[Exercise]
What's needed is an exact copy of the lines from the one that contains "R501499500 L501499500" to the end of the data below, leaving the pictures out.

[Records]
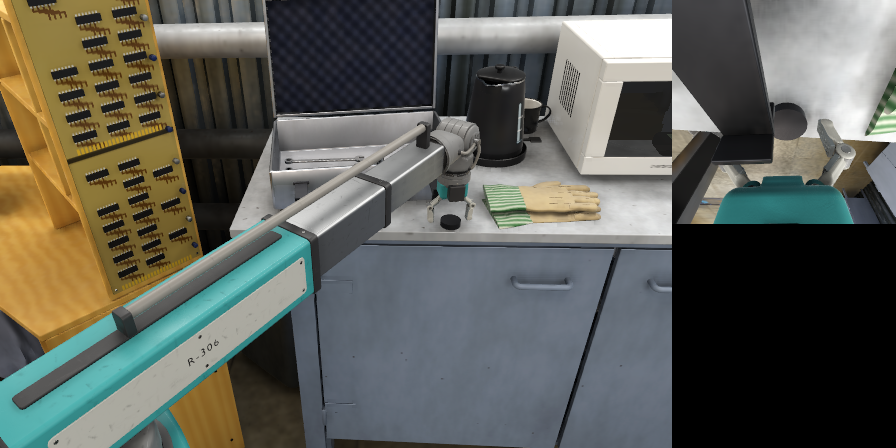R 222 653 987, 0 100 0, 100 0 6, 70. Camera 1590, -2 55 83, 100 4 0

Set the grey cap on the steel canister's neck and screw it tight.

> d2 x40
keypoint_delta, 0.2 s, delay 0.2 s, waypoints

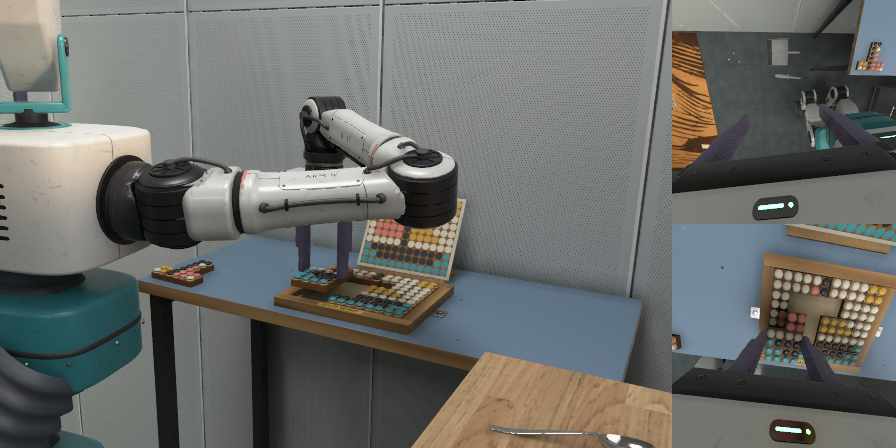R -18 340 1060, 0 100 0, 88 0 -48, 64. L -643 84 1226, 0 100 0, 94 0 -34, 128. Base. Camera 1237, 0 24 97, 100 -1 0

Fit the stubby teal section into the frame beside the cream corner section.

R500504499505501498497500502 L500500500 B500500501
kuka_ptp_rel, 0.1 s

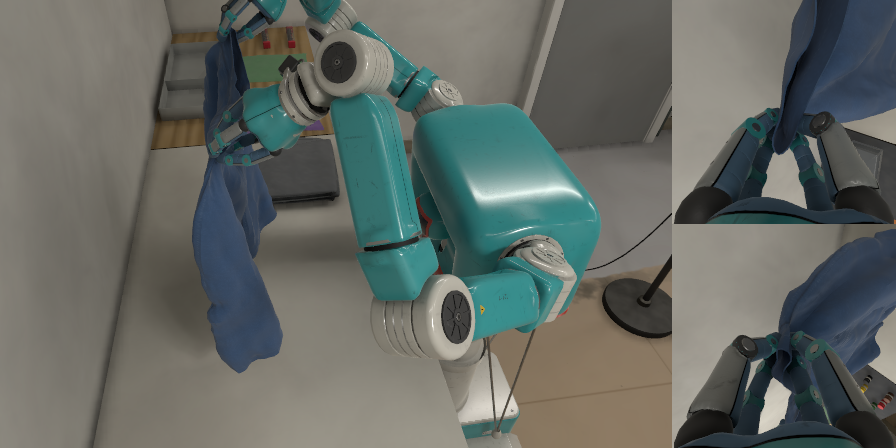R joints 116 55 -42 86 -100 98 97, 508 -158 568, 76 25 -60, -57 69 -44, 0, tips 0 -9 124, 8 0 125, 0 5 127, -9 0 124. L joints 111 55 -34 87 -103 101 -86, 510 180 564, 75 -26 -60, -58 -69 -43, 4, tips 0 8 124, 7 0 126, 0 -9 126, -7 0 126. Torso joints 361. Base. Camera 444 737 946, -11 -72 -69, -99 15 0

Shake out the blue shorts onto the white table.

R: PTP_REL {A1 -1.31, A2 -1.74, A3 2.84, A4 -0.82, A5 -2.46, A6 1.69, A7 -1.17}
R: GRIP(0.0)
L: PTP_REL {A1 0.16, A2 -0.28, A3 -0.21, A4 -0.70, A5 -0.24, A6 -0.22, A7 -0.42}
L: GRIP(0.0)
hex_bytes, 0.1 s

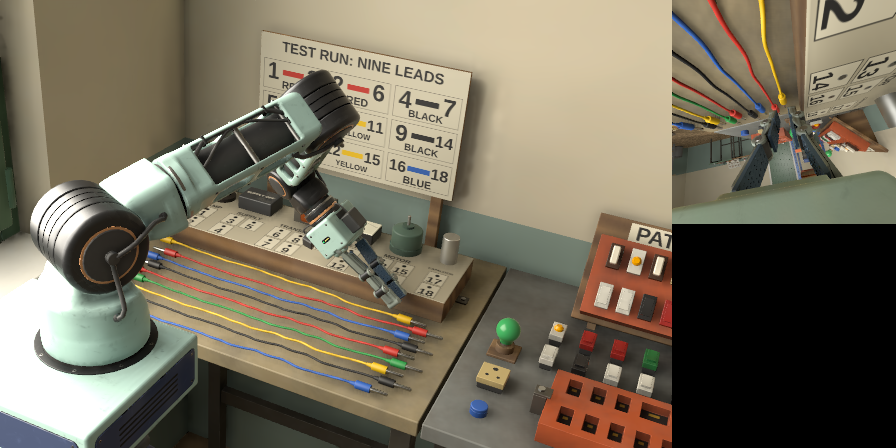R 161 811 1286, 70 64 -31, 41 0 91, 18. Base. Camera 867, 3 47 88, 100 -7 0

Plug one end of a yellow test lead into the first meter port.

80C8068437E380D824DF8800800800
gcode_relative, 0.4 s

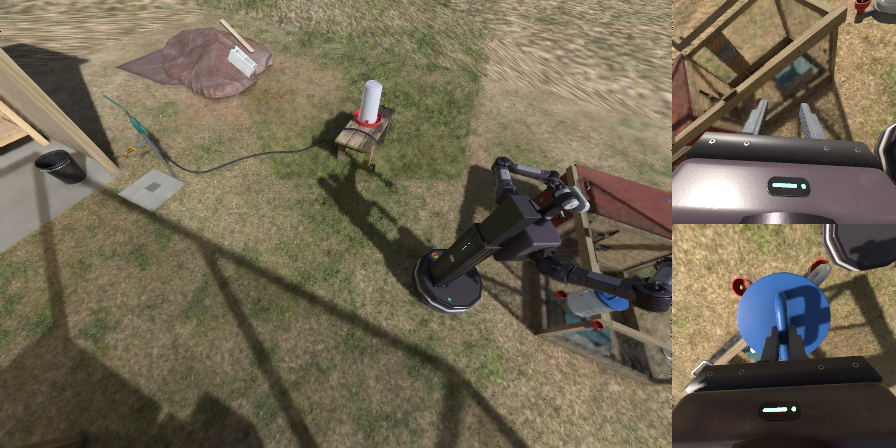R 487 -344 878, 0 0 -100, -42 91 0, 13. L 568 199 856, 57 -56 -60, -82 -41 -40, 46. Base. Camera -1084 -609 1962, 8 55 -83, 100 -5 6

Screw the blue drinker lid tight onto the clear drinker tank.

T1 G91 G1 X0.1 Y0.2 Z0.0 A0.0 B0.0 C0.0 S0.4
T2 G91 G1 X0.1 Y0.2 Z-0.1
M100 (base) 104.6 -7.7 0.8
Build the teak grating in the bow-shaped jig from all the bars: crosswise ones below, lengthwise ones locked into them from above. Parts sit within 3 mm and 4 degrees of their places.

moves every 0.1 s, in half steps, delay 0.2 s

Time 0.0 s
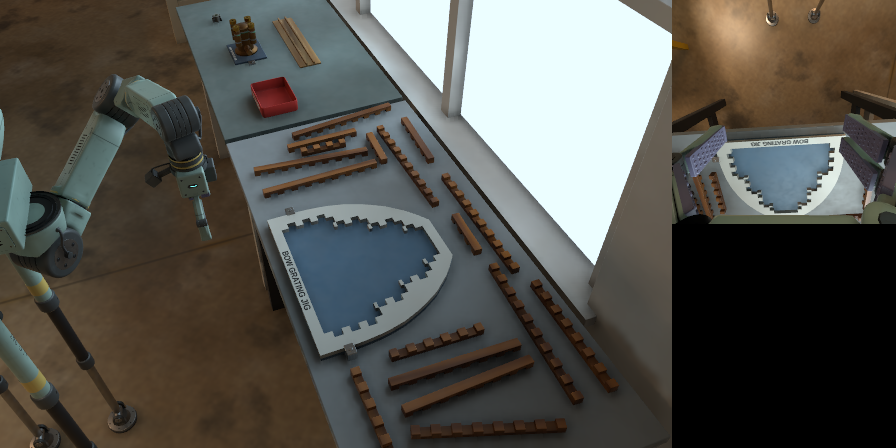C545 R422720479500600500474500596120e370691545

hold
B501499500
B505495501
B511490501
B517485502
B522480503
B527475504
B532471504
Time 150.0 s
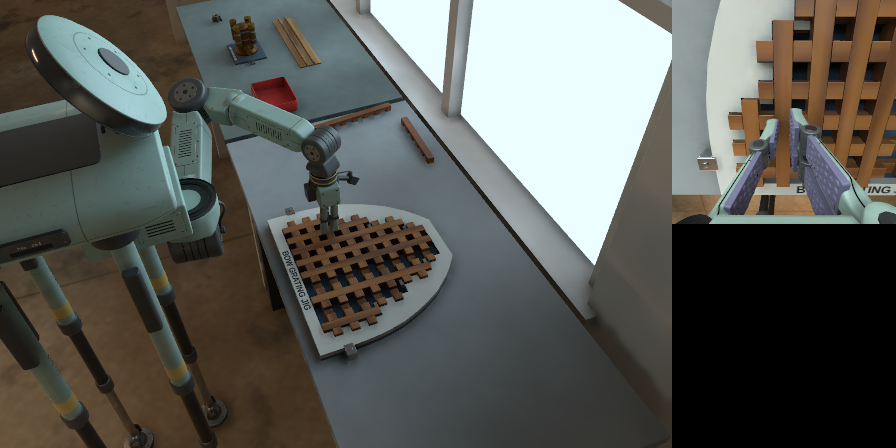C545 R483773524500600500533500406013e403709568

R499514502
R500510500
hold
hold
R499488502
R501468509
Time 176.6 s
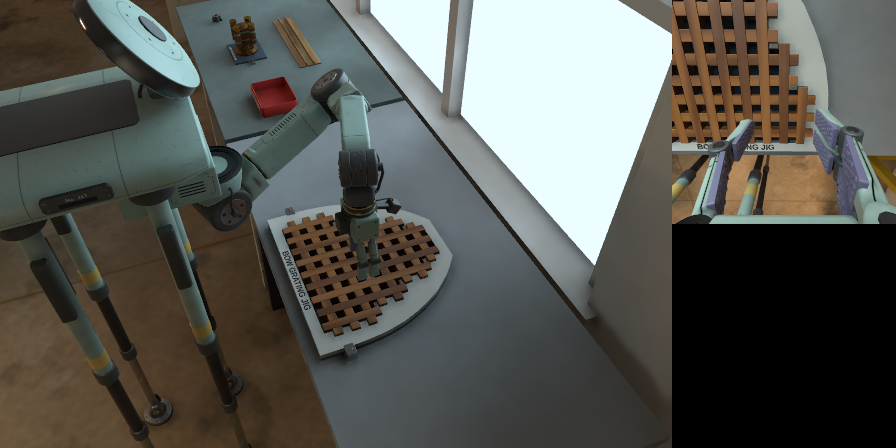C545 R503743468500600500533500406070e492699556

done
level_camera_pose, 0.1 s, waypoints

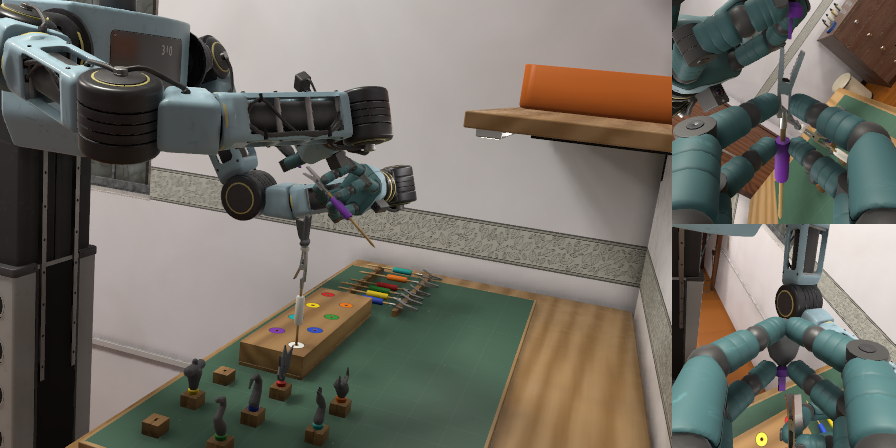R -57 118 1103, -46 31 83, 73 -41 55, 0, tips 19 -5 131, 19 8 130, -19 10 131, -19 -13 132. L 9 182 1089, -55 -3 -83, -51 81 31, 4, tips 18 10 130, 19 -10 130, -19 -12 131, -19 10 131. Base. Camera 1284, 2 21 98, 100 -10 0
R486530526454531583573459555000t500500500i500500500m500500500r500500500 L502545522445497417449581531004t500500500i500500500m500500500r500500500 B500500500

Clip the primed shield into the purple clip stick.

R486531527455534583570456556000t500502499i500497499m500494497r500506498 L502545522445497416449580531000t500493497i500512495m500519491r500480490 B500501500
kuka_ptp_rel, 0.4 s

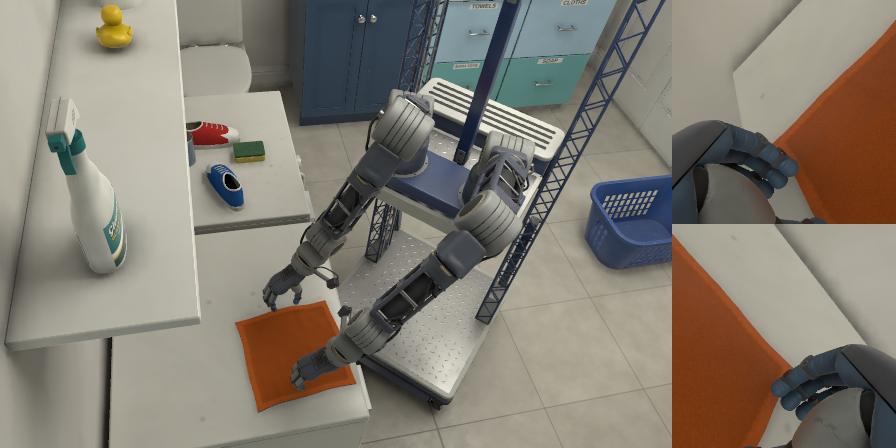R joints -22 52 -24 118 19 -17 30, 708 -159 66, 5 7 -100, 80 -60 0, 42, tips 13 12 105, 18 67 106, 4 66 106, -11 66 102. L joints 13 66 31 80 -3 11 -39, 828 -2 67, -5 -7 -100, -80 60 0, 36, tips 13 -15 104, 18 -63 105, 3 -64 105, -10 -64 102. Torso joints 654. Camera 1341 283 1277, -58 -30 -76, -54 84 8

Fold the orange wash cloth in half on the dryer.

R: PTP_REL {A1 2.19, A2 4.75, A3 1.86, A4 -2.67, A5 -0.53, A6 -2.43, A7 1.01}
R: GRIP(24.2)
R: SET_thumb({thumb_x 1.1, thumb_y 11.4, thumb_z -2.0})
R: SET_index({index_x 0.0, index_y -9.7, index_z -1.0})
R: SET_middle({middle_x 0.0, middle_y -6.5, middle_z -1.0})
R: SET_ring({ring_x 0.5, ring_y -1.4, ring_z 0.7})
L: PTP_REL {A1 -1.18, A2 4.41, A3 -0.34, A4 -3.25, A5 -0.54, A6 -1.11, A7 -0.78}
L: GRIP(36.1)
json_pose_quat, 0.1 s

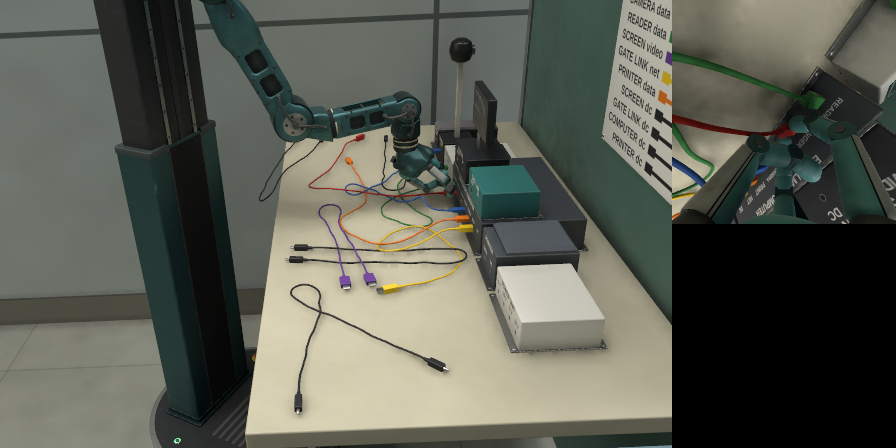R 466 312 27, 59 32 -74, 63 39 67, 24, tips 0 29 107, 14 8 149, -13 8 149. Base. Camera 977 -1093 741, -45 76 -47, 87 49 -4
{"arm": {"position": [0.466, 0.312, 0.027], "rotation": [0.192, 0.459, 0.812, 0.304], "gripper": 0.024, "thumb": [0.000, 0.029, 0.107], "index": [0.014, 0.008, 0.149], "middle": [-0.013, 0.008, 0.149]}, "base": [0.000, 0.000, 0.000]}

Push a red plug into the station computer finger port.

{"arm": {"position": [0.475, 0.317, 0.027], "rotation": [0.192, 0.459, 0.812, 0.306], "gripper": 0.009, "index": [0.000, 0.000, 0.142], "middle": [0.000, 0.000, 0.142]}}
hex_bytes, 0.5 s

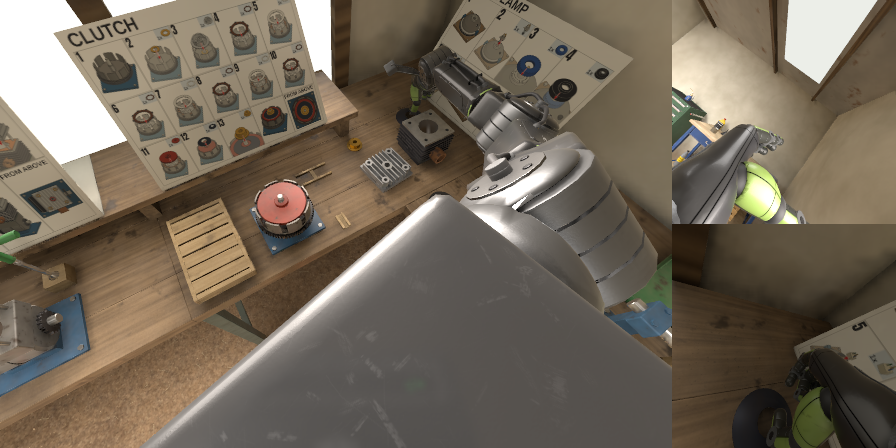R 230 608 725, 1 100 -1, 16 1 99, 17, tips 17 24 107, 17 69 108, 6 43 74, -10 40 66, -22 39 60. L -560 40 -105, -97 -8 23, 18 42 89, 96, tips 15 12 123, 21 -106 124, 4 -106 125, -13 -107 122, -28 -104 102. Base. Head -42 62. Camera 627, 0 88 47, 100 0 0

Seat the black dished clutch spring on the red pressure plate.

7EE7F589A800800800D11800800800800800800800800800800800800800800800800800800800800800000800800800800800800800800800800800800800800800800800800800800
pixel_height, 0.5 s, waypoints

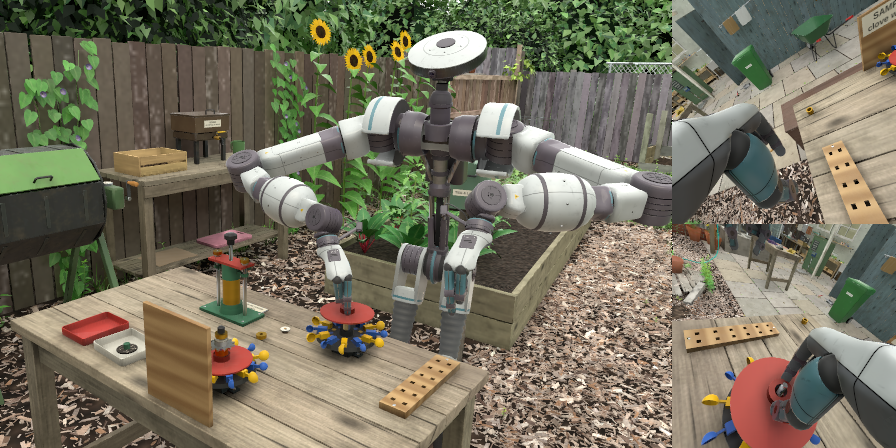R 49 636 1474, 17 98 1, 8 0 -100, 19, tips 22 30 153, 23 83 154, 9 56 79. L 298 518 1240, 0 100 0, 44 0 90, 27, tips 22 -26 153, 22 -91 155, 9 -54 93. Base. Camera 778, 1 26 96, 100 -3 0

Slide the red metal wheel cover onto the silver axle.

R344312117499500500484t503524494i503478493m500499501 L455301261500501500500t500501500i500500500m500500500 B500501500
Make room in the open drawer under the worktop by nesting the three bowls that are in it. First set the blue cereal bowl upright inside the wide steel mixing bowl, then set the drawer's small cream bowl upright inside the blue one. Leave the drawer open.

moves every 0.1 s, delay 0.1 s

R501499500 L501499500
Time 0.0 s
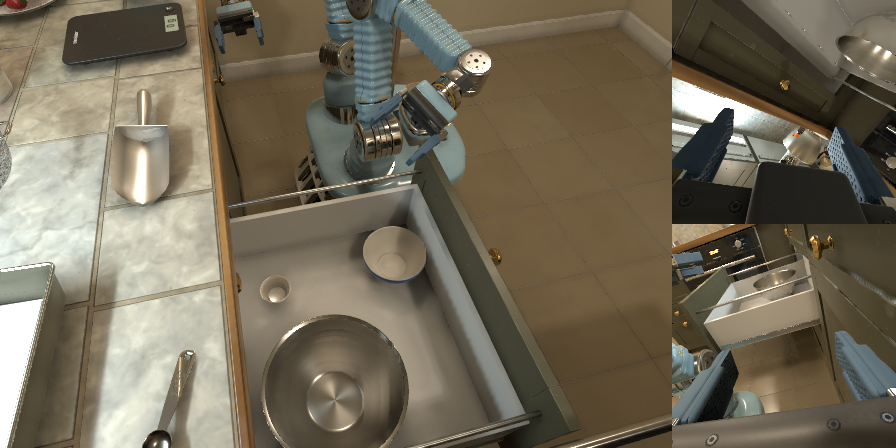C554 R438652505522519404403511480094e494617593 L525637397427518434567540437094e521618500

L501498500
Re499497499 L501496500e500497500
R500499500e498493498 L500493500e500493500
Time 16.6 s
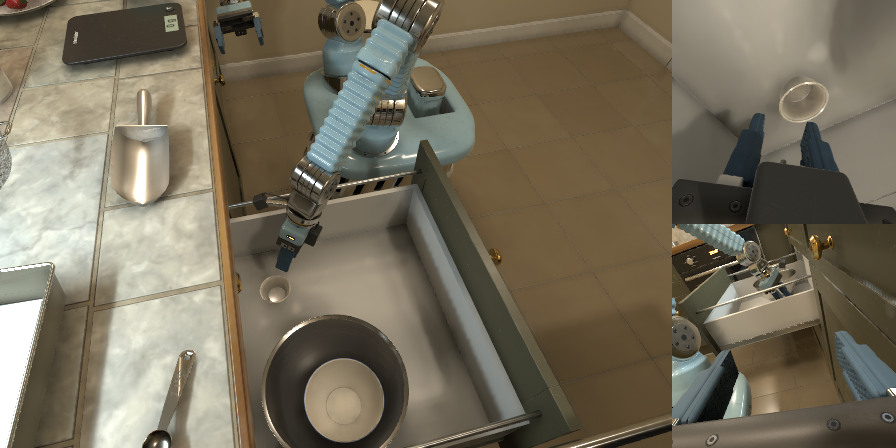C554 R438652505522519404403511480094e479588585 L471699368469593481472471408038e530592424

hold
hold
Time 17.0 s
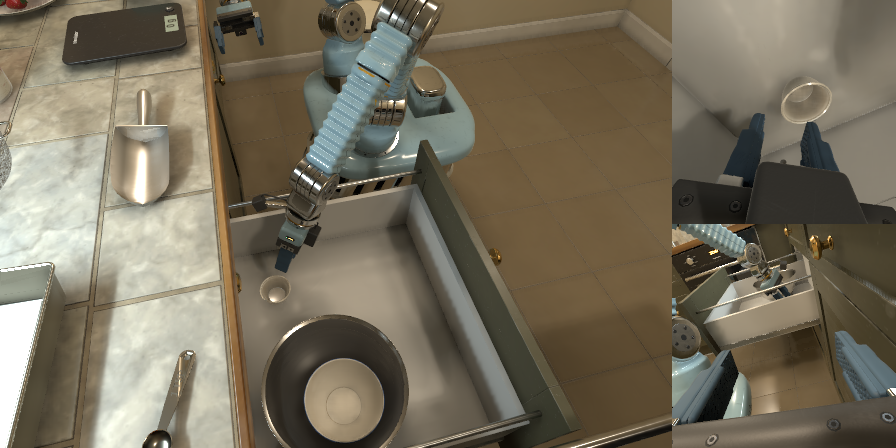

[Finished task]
R501499500 L501499500
Time 0.0 s
C554 R438652505522519404403511480094e494617593 L525637397427518434567540437094e521618500

L501498500
Re499497499 L501496500e500497500
R500499500e498493498 L500493500e500493500
Time 16.6 s
C554 R438652505522519404403511480094e479588585 L471699368469593481472471408038e530592424

hold
hold
Time 17.0 s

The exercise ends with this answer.